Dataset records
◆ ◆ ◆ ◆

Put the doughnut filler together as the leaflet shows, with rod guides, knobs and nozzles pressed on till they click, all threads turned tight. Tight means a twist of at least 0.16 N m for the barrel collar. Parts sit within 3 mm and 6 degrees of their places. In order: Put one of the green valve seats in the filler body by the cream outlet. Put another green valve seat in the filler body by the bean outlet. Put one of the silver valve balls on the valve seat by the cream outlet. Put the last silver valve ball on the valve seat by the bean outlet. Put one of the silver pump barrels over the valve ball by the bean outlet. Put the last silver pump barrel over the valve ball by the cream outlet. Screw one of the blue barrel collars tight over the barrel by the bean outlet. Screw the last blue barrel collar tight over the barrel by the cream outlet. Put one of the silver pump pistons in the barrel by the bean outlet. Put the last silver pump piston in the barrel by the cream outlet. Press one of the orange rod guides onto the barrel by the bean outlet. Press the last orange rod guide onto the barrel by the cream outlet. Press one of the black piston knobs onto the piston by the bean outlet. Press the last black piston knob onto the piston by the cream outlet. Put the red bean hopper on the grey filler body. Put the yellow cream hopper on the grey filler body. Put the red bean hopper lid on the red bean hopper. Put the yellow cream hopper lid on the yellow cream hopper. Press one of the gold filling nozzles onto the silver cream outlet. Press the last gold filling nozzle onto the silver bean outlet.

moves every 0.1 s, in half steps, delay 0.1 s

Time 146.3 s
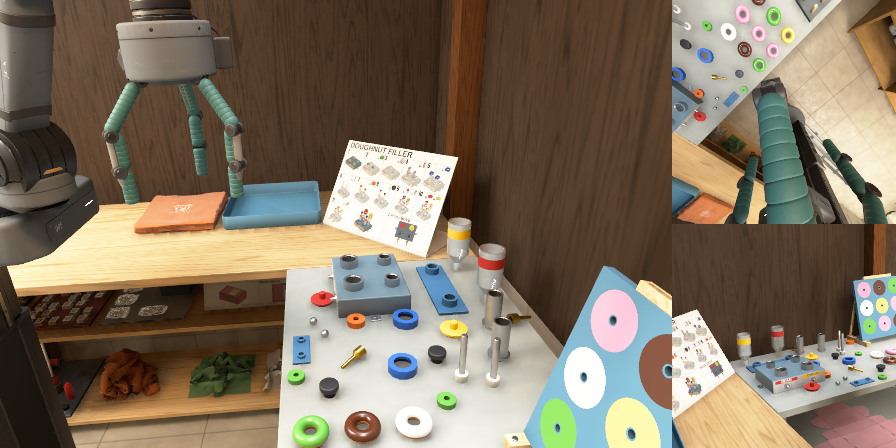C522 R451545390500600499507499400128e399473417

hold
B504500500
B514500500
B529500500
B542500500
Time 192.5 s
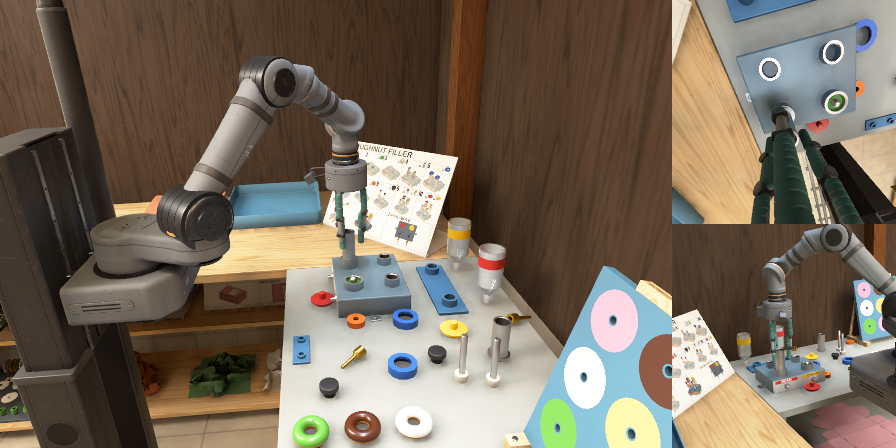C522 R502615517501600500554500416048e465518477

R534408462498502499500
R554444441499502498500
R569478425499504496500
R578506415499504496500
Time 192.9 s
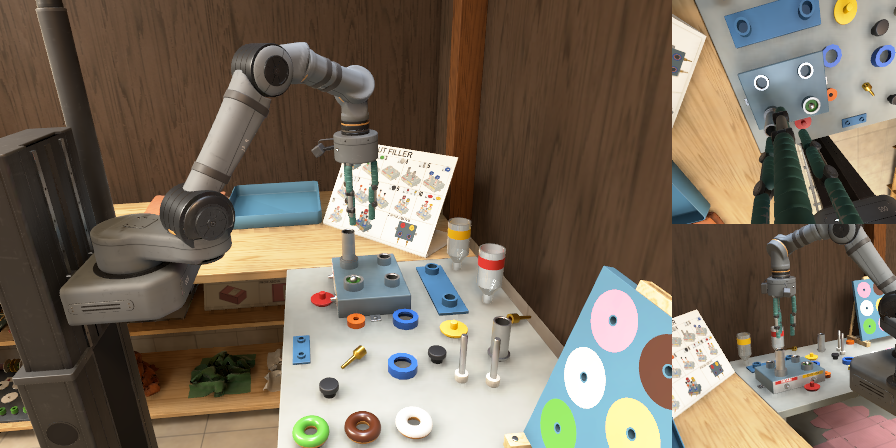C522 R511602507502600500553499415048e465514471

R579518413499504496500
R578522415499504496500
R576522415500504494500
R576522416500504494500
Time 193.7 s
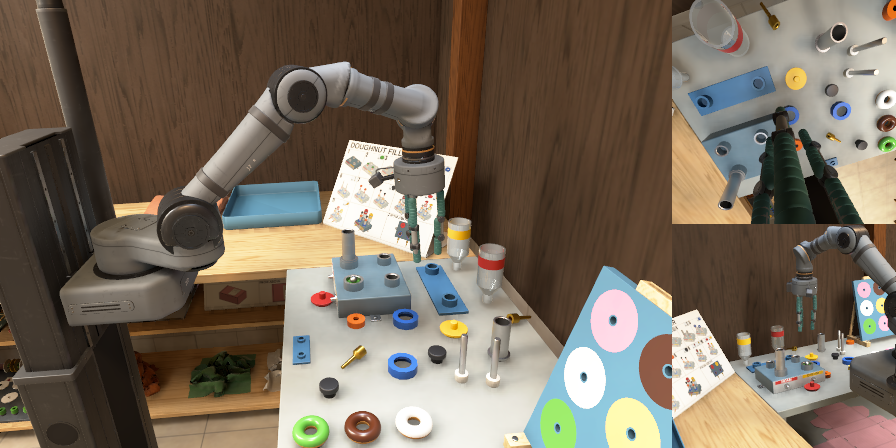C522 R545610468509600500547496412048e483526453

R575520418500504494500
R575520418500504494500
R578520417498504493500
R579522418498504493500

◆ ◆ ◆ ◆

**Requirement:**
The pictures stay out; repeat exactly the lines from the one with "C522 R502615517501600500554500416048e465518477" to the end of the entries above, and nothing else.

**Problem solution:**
C522 R502615517501600500554500416048e465518477

R534408462498502499500
R554444441499502498500
R569478425499504496500
R578506415499504496500
Time 192.9 s
C522 R511602507502600500553499415048e465514471

R579518413499504496500
R578522415499504496500
R576522415500504494500
R576522416500504494500
Time 193.7 s
C522 R545610468509600500547496412048e483526453

R575520418500504494500
R575520418500504494500
R578520417498504493500
R579522418498504493500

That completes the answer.